Rehearing Denied May 1, 1962.

Oscar Rappaport, and Truett & Watkins, Miami, for petitioner.

Welsh, Cornell, Pyszka & Carlton, Miami, for LaVigne Electric Co. and Blackwell, Walker & Gray, Miami, for Federated Department Stores, Inc., respondents.

THOMAS, Justice.

An action was brought in the Circuit Court of the Eleventh Judicial Circuit by Lillian Friedler and her husband against LaVigne Electric Company and Federated Department Stores, Inc., to recover damages for injuries to Lillian Friedler alleged to have been the result of the negligence of the defendants. Eventually the court granted motions for summary judgments in favor of the defendants. These were entered 30 December 1960 and 3 January 1961.

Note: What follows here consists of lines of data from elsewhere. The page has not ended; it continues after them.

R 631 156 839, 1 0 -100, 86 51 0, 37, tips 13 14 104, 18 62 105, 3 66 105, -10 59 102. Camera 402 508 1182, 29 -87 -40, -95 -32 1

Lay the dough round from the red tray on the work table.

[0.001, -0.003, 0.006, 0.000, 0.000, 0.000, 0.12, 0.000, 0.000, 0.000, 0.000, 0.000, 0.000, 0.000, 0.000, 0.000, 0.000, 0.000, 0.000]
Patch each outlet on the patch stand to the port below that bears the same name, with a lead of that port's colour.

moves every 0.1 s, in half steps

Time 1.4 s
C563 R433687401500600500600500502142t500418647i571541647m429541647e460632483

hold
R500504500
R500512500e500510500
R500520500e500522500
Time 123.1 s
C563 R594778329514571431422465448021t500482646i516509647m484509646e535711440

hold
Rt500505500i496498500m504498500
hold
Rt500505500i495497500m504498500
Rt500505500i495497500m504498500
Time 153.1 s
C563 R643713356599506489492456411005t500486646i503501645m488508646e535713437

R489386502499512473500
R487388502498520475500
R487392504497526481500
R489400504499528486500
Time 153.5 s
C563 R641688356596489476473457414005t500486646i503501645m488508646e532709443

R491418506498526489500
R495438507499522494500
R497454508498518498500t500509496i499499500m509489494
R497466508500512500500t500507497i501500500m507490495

Then the plaintiffs filed a motion for rehearing. Before the motion was called up

Page 874

for argument the trial judge, ex mero motu, set the matters for reargument because after the entry of the judgments he had learned of a decision of the District Court of Appeal, Third District, which indicated that he might have been mistaken in disposing of the litigation by summary judgments instead of submitting the issues to a jury. Purdon et ux. v. Cohen, Fla.App.1961, 126 So.2d 575.

Subsequent to the arguments the court on 1 March 1961 entered an order setting aside the summary judgments and denying the motions that had been made to enter them.

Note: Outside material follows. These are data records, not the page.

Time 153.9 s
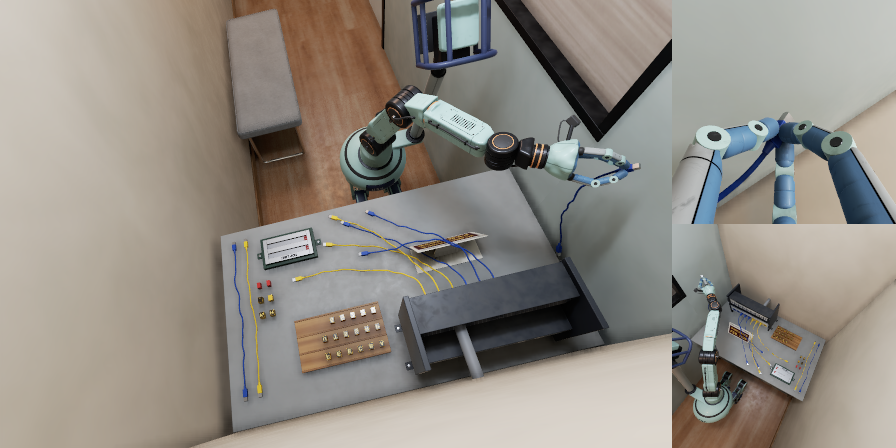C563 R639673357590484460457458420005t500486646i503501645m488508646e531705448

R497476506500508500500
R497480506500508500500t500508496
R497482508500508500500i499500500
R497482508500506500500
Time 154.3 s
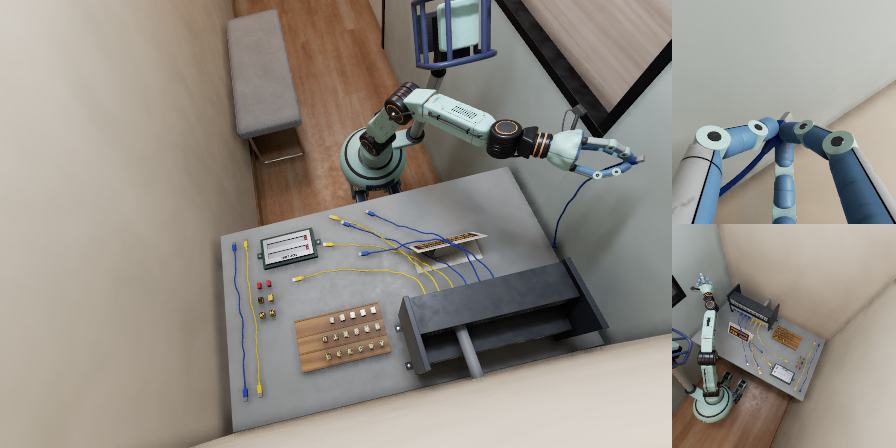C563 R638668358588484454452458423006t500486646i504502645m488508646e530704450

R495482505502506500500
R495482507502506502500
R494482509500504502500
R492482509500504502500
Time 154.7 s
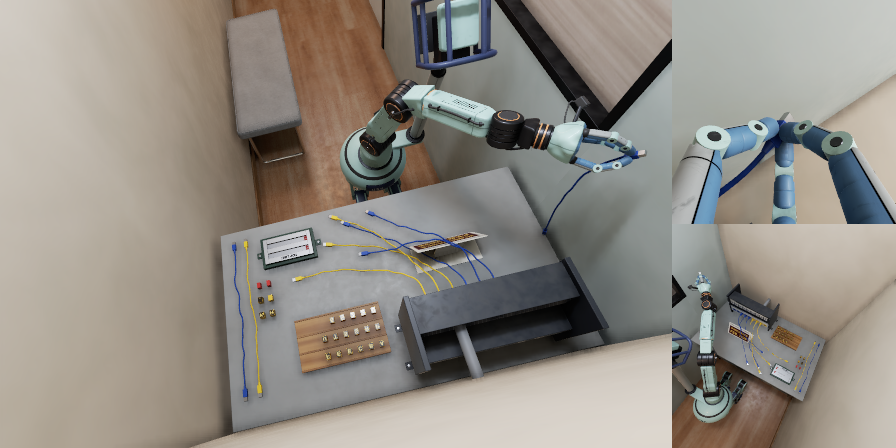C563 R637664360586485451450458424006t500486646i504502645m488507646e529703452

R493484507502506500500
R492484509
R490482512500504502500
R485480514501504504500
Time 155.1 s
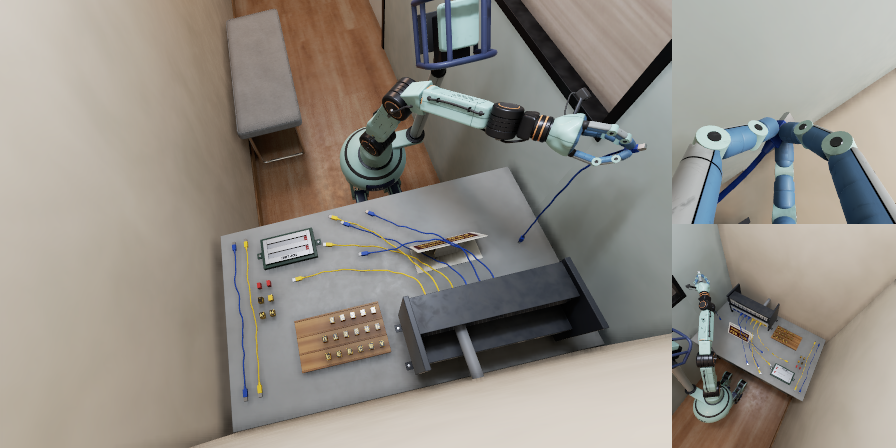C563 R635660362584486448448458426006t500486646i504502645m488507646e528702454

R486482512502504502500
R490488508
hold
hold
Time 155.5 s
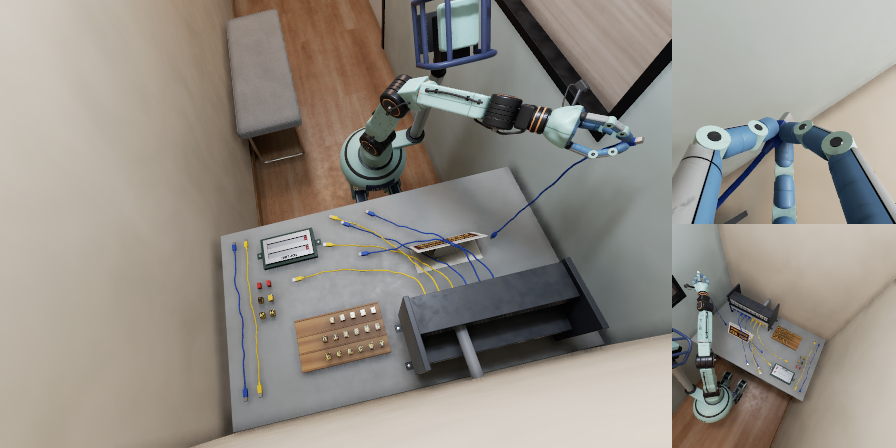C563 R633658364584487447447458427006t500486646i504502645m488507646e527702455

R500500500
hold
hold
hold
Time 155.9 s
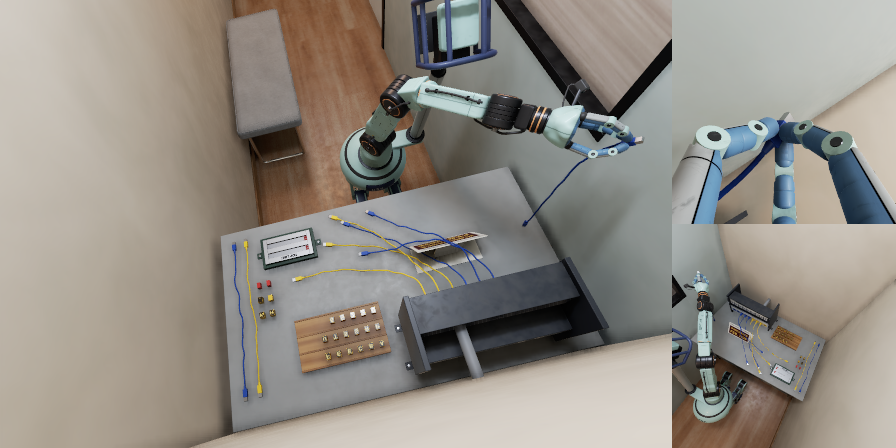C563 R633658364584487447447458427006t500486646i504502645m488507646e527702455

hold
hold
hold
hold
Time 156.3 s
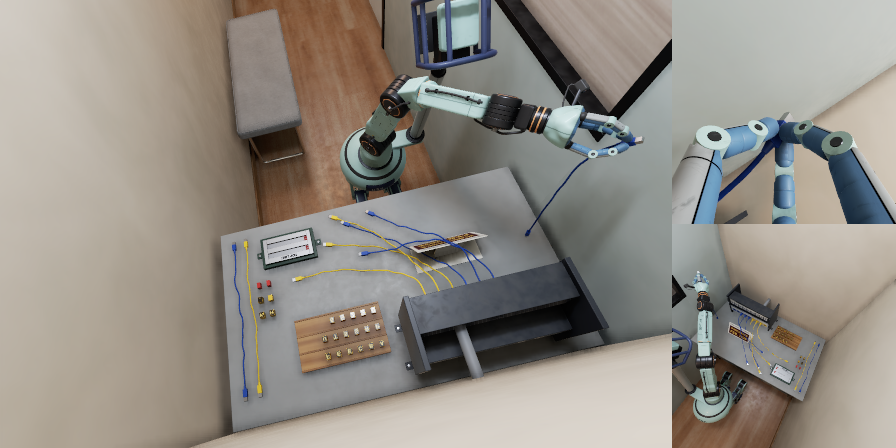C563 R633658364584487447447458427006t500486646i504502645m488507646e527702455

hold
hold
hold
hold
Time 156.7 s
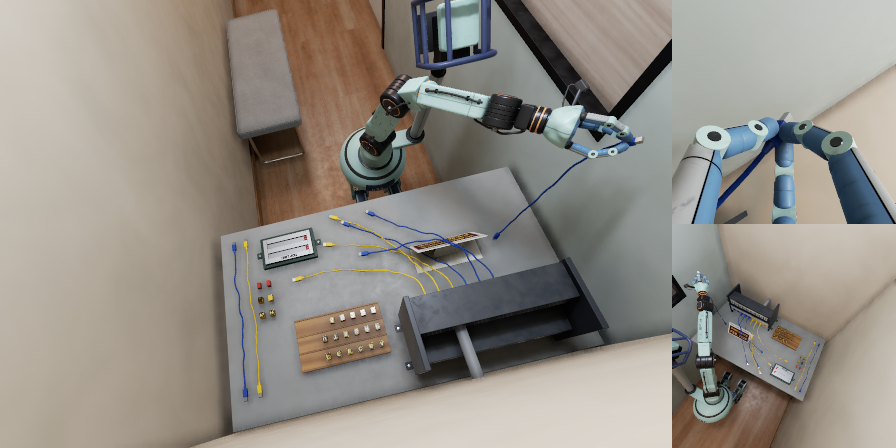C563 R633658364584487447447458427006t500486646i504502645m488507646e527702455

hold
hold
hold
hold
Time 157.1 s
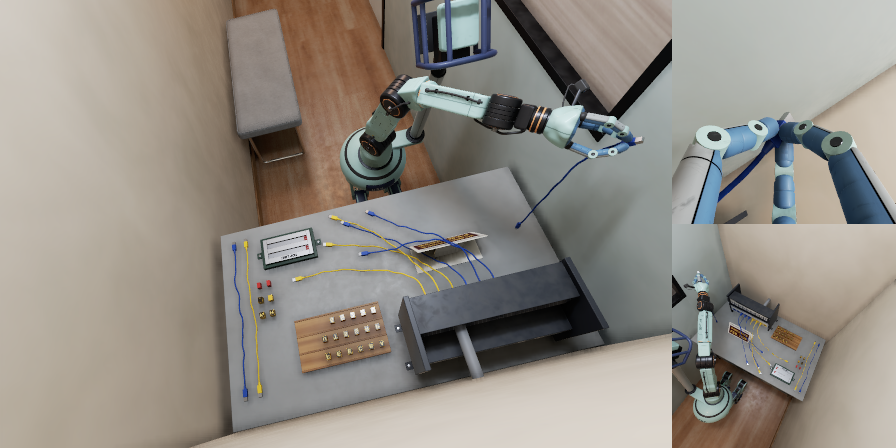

Afterward the defendants presented to the District Court of Appeal, Third District, their suggestion for a writ of prohibition to preclude the circuit judge from proceeding further.

When the case reached the District Court of Appeal there was no question about the procedure that had been followed culminating in the judgments, nor were the merits of the original controversy under consideration. The question was whether or not the District Court of Appeal should curb further action by the circuit judge on the ground that he would, if he undertook to proceed with the trial of the case, exercise jurisdiction he no longer had. In short, it was the position of the defendants that upon the entry of the summary judgments the circuit judge completely lost control of the case.

A rule nisi was issued by the District Court of Appeal ordering the circuit judge to show cause why the suggestion 'should not be granted,' and later, the circuit judge having filed no return, the District Court of Appeal held that a prima facie case had been shown and that judgment in prohibition should be awarded. This conclusion was supported by the simple statement that 'a trial judge may not grant a petition for rehearing addressed to a summary final judgment. Cf. Morans v. Stang, Fla.App.1960, 124 So.2d 891.' True, the case mentioned bears the statement that the court was unaware of any provision in the rules or other basis for consideration of a motion in the nature of one for rehearing after the entry of a summary judgment and, therefore, concluded that the trial judge properly decided he lacked jurisdiction 'to further amend the pleadings subsequent to the entry of summary final judgment.' As a basis for this pronouncement the court cited the opinion of the District Court of Appeal, Third District, in Batteiger v. Batteiger, Fla.App.1959, 109 So.2d 602, in which it was held that except for the correction of clerical errors or mistakes due to oversight or omissions, a chancellor may not enter an amended decree after the elapse of the period for the filing of a petition for rehearing.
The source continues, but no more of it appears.